目が慣れれば最低限見れるが、あくまで足元や1メートル、2メートル先を見れる位、怖いね

「暗いなー」
「…………」
「そこ段差あるから気を付けろよー」
「…………」
「にしても夜になるとここは寒いな、ニール、そんな薄着じゃ風邪ひくぞ、上着着るか?」
「…………」
「……ところで、ニールの目指してる場所は一体どこなんだ? そろそろ休む場所決めねえと大変だ…が…………ニール?  」

真っ暗闇な中、つまずきそうになりながらぐすたふにサポートされるのはとてもありがたい……ありがたいんだけどね。


「返事……してくれるか?」
「…………」
ちょいちょいと肩をつつかれぐすたふを見上げる。

「……ニール?」
ぐすたふの表情は分からないけどとりあえず満面の笑顔を作って……よし。

「ふんぬ!!」
「いたっ!?」
なんとなくムカつくからぐすたふの手をはたき落とした。

どうすんだいこれ。




※※※



結局、近くの根っこを椅子代わりに夜を明かすことにする事に……なっちゃった。



「たくっいきなり叩く事ねえだろうよ」
湿った土のせいで上手く火がおこせず火打ち石で火花を作りながらぐちぐちと怒るぐすたふ。

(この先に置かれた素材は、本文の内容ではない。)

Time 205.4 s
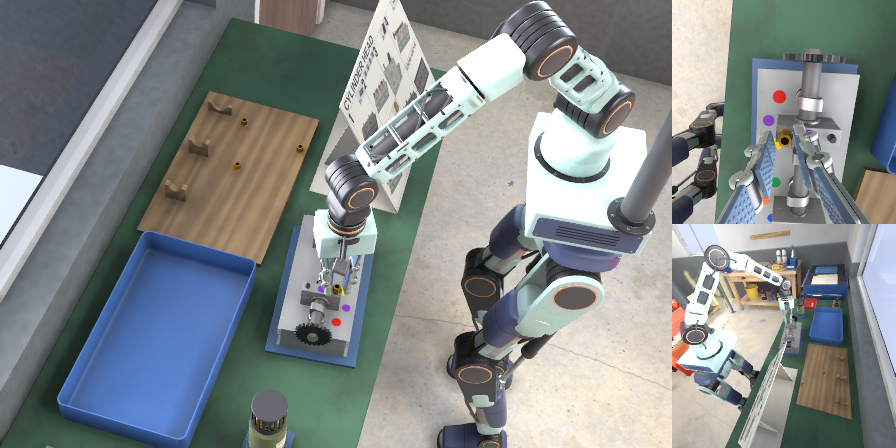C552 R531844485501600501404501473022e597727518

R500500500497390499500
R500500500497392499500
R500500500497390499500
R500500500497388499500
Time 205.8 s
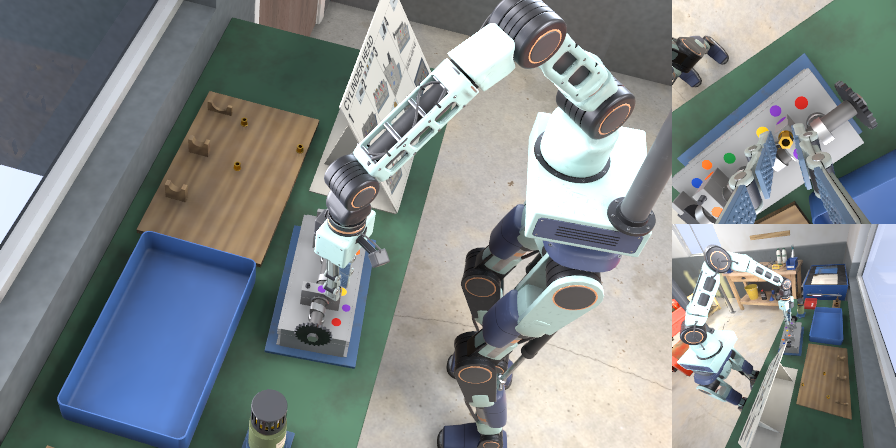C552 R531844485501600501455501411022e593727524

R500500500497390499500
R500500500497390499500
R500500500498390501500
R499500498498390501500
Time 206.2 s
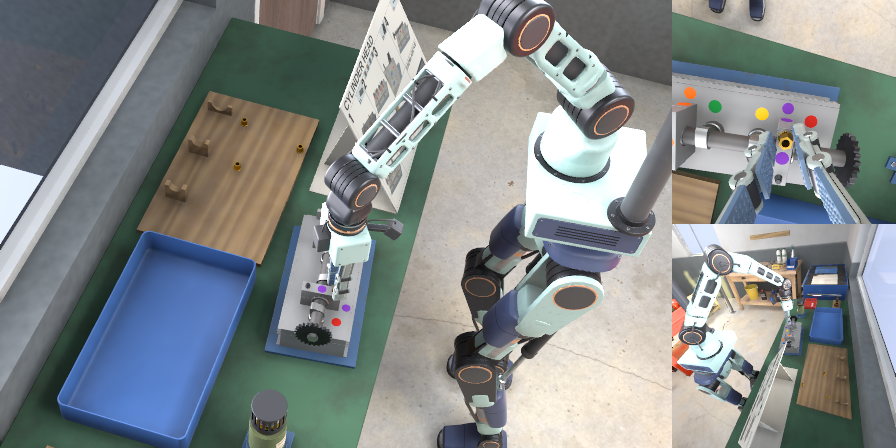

少し時間をかけ枯れ葉や木の枝を使い漸く燃えたタイミングを見計らい、声をかける。

「……思わず叩いちゃった」
「ひっでぇ」
「きゃぴい~」
「低い声で言われても誰も萌えねえよ……」
「きゃぴきゃぴー」
「……そういや夜会のとき俺の周りで似たような事やる女たくさんいたな、うざかったが」
ええ……。

「……ぐすたふは燃え尽きればいいと思う」
「ひでえ……」
苦笑いするぐすたふには悪いがこれは人間で言うところあれだ、リア充爆発しろ、かな? どっかで聞いた。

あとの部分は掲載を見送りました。